New York, NY – The International Street Cannibals (ISC), hailed by The New York Times as a “brash new-music ensemble,” join forces with young boxers from the legendary Gleason’s Gym for STRIKE! will take place on Saturday, March 16 at 8 p.m., at the historic Gleason’s Gym – training home of 132 world champions, among them Mohammed Ali, George Foreman, Larry Holmes, and Roberto Duran – located at 77 Front Street in Dumbo, Brooklyn. Tickets are $20 ($15 for Gleason’s Gym members and students) and are available by calling 718-797-2872.

Part of an ongoing series, STRIKE! brings together boxing, dance and chamber music, allowing each discipline to combine in surprising partnerships while engendering new artistic forms. New music compositions from some of today’s most dexterous composers as well as modern masters will be heard in the unfamiliar, yet highly disciplined environment of the boxing ring. Short 10 to 12-minute sets of 3-minute chamber music works will alternate with 9-minute boxing bouts of 3 2-minute rounds. 

The music program will include:

* A Dixieland version of the well-beloved German folk tune, “Die Gedanken sind Frei,” which introduces and closes the concert with its call for freedom of thought.

* Dan “Wotan” Barrett’s impressionistic villanelle, "Philomela”(premiere); his “Technical Knock Out” (Premiere) (French horn, bass trombone, violin, electric guitar, percussion); as well as his schizoid “March of the Balonie Sandwiches” (bass trombone, violin, viola, and military snare drum), which exploits various species and layers of Canon.

* John Clark’s French horn solo “Full Count” (Premiere): an inside-out Cubist view of “horn call,” inspired by Wagner’s Siegfried (Act 2); and his cryptic “Going Coastal” (trumpet, French horn, and bass trombone).

* Dan Cooper’s jumpy “Hoof & Mouth” (Premiere) (violin, bass trombone, percussion tap dance); his frenetic, breakneck duo “Ephemeral Blues” (Premiere) (trumpet and electric guitar); as well as his “Soca” (flute, French horn, bass trombone, violin, cello and double bass), an homage to Caribbean Soca music.
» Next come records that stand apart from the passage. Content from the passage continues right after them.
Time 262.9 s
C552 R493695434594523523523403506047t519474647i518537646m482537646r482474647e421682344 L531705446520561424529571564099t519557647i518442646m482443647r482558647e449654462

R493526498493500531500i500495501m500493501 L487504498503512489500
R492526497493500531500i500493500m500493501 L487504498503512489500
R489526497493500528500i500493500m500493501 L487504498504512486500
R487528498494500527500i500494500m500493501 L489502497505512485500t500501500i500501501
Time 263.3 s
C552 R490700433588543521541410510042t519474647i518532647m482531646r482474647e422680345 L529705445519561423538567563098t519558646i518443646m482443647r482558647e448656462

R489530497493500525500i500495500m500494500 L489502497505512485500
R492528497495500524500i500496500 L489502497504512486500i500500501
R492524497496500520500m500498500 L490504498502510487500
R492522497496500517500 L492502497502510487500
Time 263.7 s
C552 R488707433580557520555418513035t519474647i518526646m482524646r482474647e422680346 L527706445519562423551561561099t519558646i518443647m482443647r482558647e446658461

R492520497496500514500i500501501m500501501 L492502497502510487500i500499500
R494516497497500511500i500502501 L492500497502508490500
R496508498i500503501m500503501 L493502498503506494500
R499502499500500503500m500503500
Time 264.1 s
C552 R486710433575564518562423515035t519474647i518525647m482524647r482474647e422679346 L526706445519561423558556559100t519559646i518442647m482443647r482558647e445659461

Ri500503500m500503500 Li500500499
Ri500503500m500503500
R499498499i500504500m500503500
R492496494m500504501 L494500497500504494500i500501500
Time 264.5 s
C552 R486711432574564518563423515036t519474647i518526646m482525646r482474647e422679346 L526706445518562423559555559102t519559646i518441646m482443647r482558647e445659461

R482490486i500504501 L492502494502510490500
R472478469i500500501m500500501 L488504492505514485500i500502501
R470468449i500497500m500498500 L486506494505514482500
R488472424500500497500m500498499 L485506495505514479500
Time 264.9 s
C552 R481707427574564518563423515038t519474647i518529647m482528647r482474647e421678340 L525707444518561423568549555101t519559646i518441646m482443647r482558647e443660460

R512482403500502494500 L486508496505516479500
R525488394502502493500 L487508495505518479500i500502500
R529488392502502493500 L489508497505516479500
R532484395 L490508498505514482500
* Paul Hindemith’s “Marsch,” “Lied,” and “Musikstück” from Wir Bauern Eine Stadt (We’re Building a City), a children’s song cycle about an imaginary and metaphoric city built and ruled by children alone.

* Daniel Palkowski's "Bela's Musette" (Premiere) (French horn, bass trombone, violin, viola, electric guitar, percussion), an embroidered study of pitch relations and tonal color with quotes by Bartok; and his pensive miniature, “Duet for a Wet Space” (Premiere) (French horn and violin).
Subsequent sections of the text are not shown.